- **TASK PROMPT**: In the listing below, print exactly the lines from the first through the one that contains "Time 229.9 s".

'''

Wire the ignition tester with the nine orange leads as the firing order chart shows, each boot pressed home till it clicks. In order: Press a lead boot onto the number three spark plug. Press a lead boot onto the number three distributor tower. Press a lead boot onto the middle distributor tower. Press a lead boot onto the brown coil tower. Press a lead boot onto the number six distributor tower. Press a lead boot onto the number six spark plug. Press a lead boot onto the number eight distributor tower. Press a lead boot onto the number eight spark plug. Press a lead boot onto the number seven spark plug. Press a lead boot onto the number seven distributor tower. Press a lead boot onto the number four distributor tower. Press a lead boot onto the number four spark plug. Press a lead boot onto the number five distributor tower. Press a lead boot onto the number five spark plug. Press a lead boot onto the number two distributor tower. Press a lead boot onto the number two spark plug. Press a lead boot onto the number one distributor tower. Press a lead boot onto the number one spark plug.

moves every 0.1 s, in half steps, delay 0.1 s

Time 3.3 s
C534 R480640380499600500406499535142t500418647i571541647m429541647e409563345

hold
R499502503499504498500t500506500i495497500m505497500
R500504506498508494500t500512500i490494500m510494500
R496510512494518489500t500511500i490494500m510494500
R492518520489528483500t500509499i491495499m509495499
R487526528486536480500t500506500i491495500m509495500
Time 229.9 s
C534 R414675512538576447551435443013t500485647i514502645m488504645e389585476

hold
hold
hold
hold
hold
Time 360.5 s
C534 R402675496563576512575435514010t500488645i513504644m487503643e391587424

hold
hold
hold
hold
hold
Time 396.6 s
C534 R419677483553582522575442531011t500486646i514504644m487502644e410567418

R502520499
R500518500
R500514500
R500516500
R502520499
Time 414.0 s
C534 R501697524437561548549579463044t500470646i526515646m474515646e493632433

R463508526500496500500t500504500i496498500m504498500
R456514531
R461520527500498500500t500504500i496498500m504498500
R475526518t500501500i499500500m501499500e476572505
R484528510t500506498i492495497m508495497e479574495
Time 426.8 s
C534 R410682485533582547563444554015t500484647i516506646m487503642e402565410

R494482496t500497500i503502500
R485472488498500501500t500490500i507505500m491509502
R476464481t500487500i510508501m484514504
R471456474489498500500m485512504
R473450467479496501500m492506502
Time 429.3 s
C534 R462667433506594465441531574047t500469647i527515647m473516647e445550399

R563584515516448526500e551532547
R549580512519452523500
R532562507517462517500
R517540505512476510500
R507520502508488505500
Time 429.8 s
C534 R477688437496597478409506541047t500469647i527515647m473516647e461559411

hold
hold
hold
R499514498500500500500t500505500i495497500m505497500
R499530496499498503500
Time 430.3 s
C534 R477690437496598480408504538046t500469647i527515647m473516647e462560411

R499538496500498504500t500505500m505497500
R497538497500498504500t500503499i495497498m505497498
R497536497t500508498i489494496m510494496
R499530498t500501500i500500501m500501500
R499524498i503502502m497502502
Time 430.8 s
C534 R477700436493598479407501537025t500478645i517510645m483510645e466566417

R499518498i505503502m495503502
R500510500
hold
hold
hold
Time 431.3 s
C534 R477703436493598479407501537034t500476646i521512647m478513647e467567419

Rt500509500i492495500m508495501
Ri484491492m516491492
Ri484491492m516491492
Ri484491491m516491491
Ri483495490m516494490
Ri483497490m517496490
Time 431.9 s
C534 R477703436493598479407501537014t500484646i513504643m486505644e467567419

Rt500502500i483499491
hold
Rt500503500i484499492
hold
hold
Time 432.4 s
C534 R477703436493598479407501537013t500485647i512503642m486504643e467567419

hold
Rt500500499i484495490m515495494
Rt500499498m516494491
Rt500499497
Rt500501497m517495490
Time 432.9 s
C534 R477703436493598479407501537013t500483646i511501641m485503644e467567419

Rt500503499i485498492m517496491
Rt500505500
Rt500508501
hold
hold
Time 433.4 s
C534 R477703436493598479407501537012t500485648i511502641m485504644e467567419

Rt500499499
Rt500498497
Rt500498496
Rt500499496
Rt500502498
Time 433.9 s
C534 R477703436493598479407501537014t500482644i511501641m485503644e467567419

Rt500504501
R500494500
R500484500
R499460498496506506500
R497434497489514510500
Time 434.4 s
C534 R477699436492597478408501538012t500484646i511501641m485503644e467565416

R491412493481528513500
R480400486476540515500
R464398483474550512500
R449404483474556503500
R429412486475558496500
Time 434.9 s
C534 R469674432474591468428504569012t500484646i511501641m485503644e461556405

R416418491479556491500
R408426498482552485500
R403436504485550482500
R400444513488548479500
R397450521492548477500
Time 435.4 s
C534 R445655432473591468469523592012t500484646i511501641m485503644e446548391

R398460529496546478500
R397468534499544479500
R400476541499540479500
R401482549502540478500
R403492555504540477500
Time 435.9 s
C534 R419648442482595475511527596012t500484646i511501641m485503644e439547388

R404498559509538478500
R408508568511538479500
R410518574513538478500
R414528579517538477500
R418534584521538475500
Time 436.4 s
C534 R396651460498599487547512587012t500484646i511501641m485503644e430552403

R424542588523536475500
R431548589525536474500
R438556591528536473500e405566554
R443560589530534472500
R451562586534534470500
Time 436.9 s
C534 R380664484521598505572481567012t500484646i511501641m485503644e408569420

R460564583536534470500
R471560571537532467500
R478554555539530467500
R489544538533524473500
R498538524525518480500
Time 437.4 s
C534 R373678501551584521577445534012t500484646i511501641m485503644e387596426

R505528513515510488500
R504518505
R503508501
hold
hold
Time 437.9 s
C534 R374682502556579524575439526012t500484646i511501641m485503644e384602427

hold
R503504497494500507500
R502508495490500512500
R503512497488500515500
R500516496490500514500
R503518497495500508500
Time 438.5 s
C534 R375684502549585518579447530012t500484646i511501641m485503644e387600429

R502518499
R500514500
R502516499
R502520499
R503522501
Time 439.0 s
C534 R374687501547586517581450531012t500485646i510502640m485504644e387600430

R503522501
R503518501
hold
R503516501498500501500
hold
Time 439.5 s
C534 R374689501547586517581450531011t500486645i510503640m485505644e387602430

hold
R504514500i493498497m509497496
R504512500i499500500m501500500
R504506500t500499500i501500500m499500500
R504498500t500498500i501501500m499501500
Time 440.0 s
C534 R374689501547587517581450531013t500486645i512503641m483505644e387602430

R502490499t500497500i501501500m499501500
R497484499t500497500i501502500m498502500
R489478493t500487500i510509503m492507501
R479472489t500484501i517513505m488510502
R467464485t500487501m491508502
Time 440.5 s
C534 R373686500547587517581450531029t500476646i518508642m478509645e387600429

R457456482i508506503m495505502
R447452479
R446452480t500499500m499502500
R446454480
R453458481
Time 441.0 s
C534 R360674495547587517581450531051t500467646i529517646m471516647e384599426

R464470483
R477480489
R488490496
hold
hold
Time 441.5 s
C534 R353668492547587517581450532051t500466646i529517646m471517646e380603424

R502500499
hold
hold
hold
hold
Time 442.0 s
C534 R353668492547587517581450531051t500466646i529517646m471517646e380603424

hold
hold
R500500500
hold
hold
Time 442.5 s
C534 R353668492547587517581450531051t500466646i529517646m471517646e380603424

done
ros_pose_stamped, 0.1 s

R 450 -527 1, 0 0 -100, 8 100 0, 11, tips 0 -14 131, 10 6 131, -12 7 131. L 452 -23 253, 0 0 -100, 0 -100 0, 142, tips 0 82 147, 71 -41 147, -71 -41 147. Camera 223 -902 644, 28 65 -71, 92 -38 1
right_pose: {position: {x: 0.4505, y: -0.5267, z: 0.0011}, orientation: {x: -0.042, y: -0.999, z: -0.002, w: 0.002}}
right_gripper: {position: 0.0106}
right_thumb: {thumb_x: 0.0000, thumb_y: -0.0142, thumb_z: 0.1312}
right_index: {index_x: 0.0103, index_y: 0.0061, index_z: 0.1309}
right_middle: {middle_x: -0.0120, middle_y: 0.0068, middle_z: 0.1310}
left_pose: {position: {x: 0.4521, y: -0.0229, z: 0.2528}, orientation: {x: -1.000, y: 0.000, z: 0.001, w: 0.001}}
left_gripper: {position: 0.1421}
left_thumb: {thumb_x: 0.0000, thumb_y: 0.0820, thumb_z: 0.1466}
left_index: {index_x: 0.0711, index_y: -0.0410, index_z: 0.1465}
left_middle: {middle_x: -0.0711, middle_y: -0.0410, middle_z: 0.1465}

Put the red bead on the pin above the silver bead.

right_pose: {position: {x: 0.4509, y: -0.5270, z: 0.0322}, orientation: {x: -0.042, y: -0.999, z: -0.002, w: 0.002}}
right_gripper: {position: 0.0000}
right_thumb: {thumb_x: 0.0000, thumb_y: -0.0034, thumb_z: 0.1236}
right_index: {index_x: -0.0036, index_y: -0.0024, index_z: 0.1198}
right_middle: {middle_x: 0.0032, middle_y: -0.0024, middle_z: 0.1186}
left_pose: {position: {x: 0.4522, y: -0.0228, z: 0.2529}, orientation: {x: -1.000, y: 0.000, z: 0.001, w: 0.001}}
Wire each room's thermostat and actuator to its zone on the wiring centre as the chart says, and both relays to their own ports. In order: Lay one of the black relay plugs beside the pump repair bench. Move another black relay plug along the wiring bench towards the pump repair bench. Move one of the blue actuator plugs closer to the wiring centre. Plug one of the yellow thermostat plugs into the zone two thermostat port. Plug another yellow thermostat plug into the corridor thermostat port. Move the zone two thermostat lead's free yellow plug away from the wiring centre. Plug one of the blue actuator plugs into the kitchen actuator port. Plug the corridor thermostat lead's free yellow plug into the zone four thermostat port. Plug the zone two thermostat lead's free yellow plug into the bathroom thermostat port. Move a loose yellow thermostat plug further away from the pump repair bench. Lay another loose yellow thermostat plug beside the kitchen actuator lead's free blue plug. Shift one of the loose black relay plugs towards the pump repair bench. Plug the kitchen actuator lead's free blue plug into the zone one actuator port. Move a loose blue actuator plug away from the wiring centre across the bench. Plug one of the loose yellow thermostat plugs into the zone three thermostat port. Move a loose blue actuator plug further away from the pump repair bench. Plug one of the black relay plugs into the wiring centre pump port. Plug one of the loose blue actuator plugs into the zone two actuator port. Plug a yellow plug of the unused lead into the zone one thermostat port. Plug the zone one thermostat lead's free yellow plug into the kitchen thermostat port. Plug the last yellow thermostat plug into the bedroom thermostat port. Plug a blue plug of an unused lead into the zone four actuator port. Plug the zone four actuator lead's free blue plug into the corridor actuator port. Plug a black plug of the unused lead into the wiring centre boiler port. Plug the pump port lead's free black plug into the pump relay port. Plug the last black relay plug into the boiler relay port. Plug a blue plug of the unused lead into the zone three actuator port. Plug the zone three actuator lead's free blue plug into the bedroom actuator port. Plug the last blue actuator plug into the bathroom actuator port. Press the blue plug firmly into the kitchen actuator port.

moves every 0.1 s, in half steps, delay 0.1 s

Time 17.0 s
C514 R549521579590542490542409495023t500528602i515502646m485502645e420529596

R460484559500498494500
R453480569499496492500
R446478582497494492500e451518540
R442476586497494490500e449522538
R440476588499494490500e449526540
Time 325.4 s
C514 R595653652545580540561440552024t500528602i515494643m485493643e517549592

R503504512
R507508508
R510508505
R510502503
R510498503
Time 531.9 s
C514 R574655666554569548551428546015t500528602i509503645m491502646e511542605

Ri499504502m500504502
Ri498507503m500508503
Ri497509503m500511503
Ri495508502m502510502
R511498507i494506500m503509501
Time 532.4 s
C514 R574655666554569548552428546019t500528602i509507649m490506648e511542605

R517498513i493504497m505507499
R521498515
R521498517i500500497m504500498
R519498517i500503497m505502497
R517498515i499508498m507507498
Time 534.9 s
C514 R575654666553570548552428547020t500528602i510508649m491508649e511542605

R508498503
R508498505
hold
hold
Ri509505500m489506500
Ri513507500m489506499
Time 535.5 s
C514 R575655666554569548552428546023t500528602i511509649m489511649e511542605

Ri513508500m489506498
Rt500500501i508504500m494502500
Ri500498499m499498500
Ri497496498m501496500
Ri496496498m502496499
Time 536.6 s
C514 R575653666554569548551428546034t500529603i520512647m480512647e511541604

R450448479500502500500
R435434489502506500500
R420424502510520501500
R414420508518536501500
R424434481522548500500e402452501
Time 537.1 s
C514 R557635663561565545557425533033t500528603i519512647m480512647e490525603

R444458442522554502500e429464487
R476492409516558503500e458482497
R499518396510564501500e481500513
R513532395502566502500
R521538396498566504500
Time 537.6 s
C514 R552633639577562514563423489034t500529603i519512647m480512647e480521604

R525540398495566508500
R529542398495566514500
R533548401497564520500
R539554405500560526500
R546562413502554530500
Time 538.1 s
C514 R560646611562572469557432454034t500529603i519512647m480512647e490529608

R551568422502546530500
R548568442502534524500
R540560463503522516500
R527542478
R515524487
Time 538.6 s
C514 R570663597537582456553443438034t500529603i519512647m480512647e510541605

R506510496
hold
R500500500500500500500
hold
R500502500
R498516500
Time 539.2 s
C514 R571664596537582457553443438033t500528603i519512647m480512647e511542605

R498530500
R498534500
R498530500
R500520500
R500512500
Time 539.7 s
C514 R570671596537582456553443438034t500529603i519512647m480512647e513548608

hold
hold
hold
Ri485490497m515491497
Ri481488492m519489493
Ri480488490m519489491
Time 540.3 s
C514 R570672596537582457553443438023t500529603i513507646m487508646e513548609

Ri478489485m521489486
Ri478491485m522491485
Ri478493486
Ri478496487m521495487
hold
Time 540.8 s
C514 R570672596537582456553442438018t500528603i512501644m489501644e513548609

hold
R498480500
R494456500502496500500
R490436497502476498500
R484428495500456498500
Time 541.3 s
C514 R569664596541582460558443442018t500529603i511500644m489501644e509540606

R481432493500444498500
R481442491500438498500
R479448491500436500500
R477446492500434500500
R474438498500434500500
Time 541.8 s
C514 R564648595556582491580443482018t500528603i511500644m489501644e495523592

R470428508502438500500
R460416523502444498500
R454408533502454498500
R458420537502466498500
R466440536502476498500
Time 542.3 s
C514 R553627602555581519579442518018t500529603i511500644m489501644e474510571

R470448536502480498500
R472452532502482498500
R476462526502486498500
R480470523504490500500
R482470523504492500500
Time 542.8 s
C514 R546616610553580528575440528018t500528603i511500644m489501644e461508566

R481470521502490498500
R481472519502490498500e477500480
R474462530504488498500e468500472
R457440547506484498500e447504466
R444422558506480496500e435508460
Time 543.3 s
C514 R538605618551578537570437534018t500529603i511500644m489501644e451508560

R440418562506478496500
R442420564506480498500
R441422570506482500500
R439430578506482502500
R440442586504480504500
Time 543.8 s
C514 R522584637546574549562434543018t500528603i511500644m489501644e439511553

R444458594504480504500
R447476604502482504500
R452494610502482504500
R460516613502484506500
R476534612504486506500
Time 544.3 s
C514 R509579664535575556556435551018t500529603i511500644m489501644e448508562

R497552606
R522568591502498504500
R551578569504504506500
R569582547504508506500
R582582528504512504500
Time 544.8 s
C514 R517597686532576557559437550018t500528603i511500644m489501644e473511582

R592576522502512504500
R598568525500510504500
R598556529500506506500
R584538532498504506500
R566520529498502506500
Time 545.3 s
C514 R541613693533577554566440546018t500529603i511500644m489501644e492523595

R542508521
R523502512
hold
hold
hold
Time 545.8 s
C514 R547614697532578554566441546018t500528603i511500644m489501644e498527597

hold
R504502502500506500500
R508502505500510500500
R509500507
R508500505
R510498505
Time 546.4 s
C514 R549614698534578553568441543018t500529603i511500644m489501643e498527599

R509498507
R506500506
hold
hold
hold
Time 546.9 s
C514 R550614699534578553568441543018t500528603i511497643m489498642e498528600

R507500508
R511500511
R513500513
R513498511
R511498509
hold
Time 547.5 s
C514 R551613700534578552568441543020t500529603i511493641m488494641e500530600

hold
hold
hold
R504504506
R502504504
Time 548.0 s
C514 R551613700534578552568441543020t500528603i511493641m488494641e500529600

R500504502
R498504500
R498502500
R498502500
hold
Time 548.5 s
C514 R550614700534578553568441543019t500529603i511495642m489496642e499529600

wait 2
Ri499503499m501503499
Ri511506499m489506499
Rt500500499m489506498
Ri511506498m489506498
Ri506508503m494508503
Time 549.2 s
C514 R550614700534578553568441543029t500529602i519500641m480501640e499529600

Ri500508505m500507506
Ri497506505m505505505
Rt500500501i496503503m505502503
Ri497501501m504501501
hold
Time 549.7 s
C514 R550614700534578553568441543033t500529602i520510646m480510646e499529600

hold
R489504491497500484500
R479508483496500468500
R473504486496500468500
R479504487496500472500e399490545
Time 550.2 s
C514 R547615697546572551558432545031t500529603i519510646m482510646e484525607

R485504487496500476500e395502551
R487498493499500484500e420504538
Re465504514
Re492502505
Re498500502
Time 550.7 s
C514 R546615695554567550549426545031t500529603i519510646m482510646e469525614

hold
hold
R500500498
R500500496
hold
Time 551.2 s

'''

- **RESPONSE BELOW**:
Wire the ignition tester with the nine orange leads as the firing order chart shows, each boot pressed home till it clicks. In order: Press a lead boot onto the number three spark plug. Press a lead boot onto the number three distributor tower. Press a lead boot onto the middle distributor tower. Press a lead boot onto the brown coil tower. Press a lead boot onto the number six distributor tower. Press a lead boot onto the number six spark plug. Press a lead boot onto the number eight distributor tower. Press a lead boot onto the number eight spark plug. Press a lead boot onto the number seven spark plug. Press a lead boot onto the number seven distributor tower. Press a lead boot onto the number four distributor tower. Press a lead boot onto the number four spark plug. Press a lead boot onto the number five distributor tower. Press a lead boot onto the number five spark plug. Press a lead boot onto the number two distributor tower. Press a lead boot onto the number two spark plug. Press a lead boot onto the number one distributor tower. Press a lead boot onto the number one spark plug.

moves every 0.1 s, in half steps, delay 0.1 s

Time 3.3 s
C534 R480640380499600500406499535142t500418647i571541647m429541647e409563345

hold
R499502503499504498500t500506500i495497500m505497500
R500504506498508494500t500512500i490494500m510494500
R496510512494518489500t500511500i490494500m510494500
R492518520489528483500t500509499i491495499m509495499
R487526528486536480500t500506500i491495500m509495500
Time 229.9 s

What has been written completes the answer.